= Cyril Elgood =

Cyril Lloyd Elgood M.D., F.R.C.P., honorary physician to the king of Persia (Shah) (1893–1970) commonly referred to as Cyril Elgood was a British physician (graduate of St. Bartholomew's Hospital) and historian of medicine in Persia/Iran, best remembered for his breakthrough studies on the history of medical and educational advances of Persia during the period of the 1500s to mid 18th century. He was also known for his work at Her Britannic Majesty's embassy in Tehran, his service in the British army in British India starting in 1914, and his active role in quarantine facilitation during infectious disease outbreaks in south-west Iran.

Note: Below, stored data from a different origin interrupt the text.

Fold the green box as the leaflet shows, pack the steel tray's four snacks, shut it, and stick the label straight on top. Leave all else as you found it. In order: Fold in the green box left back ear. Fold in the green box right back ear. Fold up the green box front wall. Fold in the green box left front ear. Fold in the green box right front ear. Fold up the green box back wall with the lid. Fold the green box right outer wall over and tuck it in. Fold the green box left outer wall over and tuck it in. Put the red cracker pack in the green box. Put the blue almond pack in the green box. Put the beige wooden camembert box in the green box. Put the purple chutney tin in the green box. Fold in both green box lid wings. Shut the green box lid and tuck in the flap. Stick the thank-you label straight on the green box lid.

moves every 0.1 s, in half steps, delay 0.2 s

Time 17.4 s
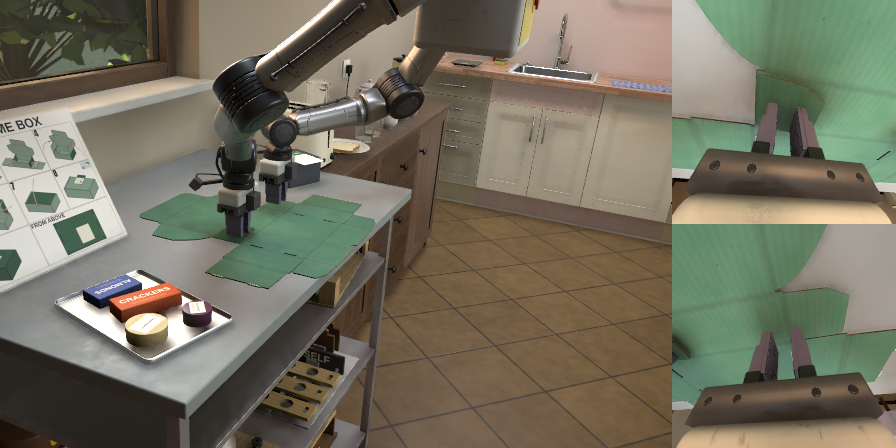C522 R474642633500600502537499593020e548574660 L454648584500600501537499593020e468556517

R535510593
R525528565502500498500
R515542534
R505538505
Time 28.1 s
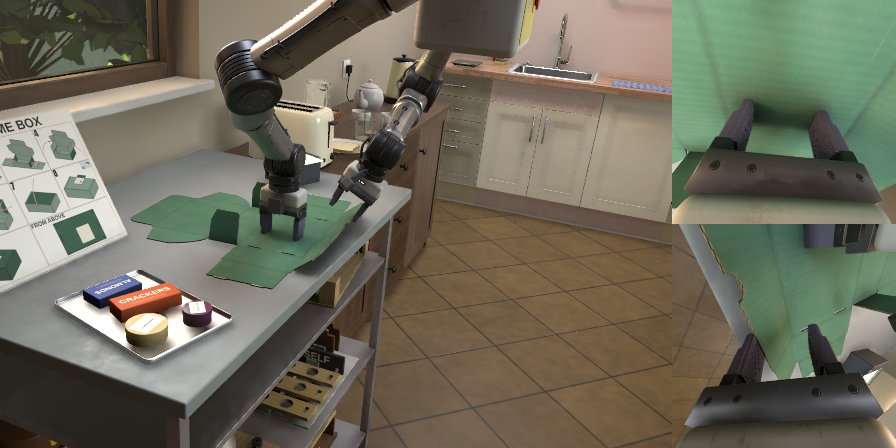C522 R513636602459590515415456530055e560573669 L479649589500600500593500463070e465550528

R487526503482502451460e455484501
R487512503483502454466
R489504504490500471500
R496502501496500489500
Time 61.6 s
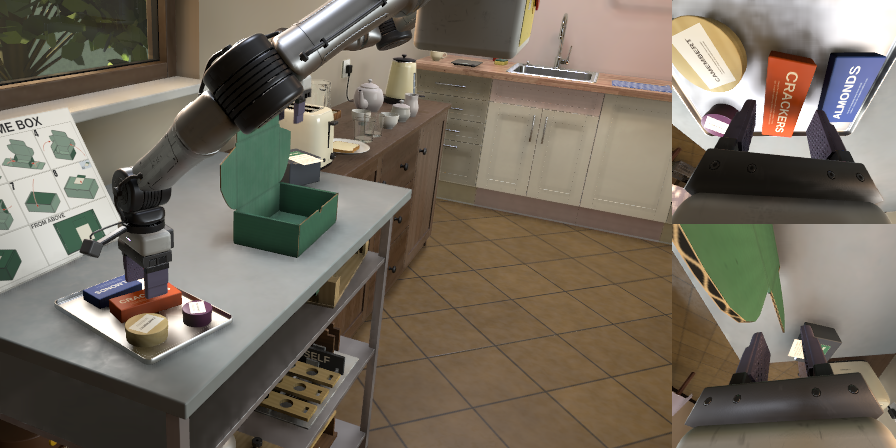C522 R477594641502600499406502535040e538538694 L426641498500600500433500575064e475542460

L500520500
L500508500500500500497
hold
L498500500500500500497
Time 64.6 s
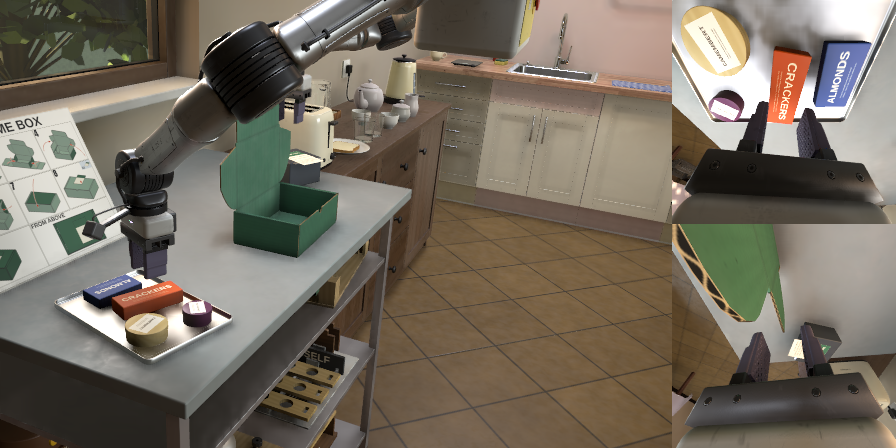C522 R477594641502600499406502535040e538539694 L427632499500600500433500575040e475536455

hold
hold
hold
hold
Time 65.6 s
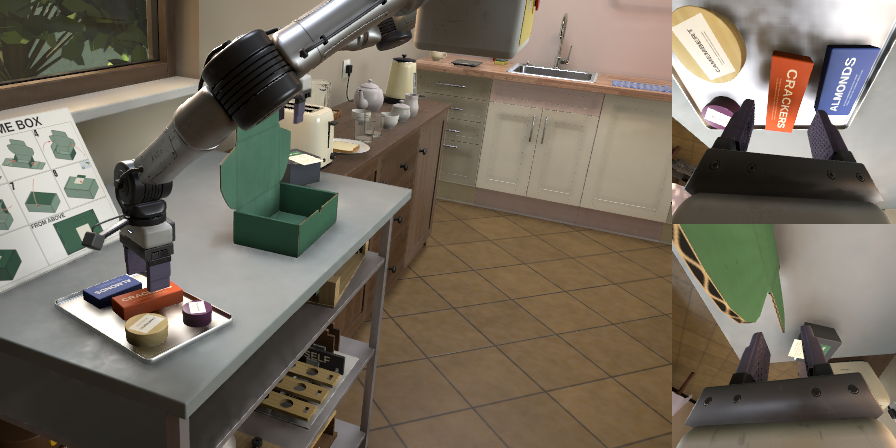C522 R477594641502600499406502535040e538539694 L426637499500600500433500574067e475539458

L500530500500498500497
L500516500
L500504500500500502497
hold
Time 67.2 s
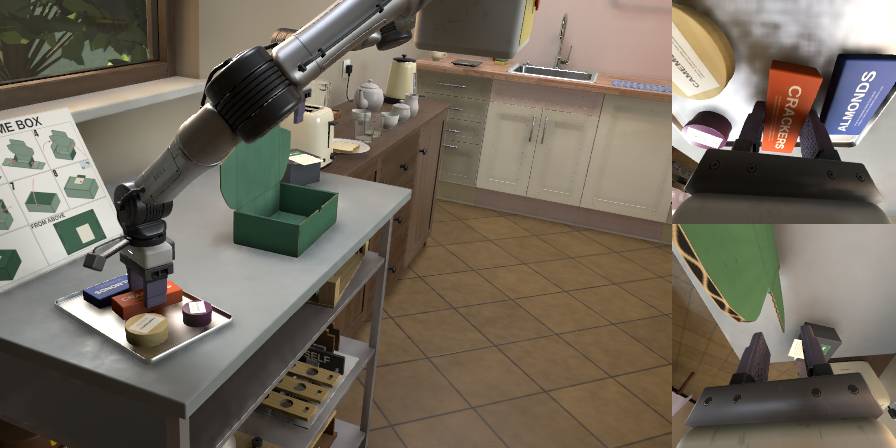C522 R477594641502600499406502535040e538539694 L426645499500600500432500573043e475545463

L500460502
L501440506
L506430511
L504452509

Elgood took great interest in Persian medicine, and its history and produced several publications on the topic. He also practiced medicine in Persia, as well as back home in Britain where he was a general practitioner in Wareham, Dorset as well as a consultant to two major English hospitals. Elgood was also a cosmopolitan man travelling to most of the Persian Gulf states adding such countries as Sudan, Qatar, and Saudi Arabia to the list of places he had visited where he had transiently practiced medicine and lecturing.

==Historical work==
Elgood's major achievement was that he managed to combine the commonly delved into history of Post-Islamic Persia as cited through works of such Arabophone Persians such as Ali Abbas Majusi, Razi, and Avicenna, with the less commonly studied history of medicine in Pre-Islamic Persia. In what are perhaps his best recognized works, titled Medical History of Persia and the Eastern Caliphate from the Earliest Times Until 1932, and his Persian Medicine published in Clio Medica series, Elgood traces early concepts of Zoroastrian hygiene, Sassanid influences in Medicine, all the way to Post-Islamic writings of Avicenna, and his contemporaries. Elgood also outlines the debt that Western medicine owes to the Persian physicians and their contributions.

Elgood also focuses on development of Medicine in Safavid Iran, a period stretching roughly from King Ismail I of Persia to the dynasty's fall during King Abbas III's reign. Elgood also delves into India and its medical advances. In the same period of time while Persia is ruled by the Safavids, India is dealing with the Moguls under Zahir al-Din (Ismail's counterpart) all the way to the Moghul Muhammad Shah (Abbas's counterpart). Elgood makes extensive mention of inter-civilization exchange of ideas and staff between Iran and India during this period, one such mention which deals with the Persian physician Abdul-Qadir Gilani and the invention of the so-called hubble-bubble or hookah.

Elgood's areas of interest were majorly surgical, gynecological, and general medicine related. In his Safavid surgery he makes a detailed description of the medical procedures used in Safavid Persia with attention to minor details and his emphasis on anatomy and the steps involved in each procedure, perhaps owing to his medical background as well as his historical interests.
Elgood's descriptions of the obstetric, ophthalmological, anaesthetic procedures give insight into great advances made in medicine under Islam in Persia despite the falsely adapted four humor theory of the Greco-Romans and the prohibition of dissections by the Islamic law.

Elgood is also known, although less so, (due to his diminished dwelling on the topic) on the topic of Medical Universities in Iran namely the Academy of Gondishapur where he delineates how certain elements of Greek and the Persian medicine were adapted using the then global Arabic text to educate physicians and health care workers in the city of Gondishapur in today's province of Ahvaz.

===Gynecology===
Elgood also had an interest in gynecology in ancient Iran. In his Safavid Medical Practice he delves into midwifery, birth, sterility, pregnancy, abortion, birth control and mother child relations. In the same book he also talks about the use of sedatives, benzodiazepines-like substances, and opium in treatment of common medical ailments in Iran. In this book Elgood also sheds light on some of the treatment for common ailments of the day in Persia such as Whooping cough (Pertussis), and hay fever, as well as the methods used to deal with the newly arriving syphilis (originally contracted from the New World by French explorers and then brought to Persia). The arrival of syphilis via Europe earned the ailment the nickname of the French Pox possibly due to its secondary syphilitic presentation with gray, circular marks all over the body mimicking small pox; Persia, according to Elgood, was at the peak of its performance medically despite having to deal with newly arriving ailments and evolving existing ones.

=== Translations ===
Elgood also produced various translations including Prophetic medicine including his various books on ancient Iranian medicine. This was another dimension to his writing that also incorporated when apt, folk lore, anecdotes and customs. Elgood was also well respected within the historical and medical community as is indicated by this ending quote from Sami K. Hamarneh, P.H.D. who states:

The late Dr. Cyril Elgood left a legacy of writings on the history of medicine in Muslim lands, especially in Persia (Iran)...The recent death of Cyril Elgood was indeed a loss to the many who admired his thorough and intelligent evaluation of Persian medicine, its history and contributions to medical progress.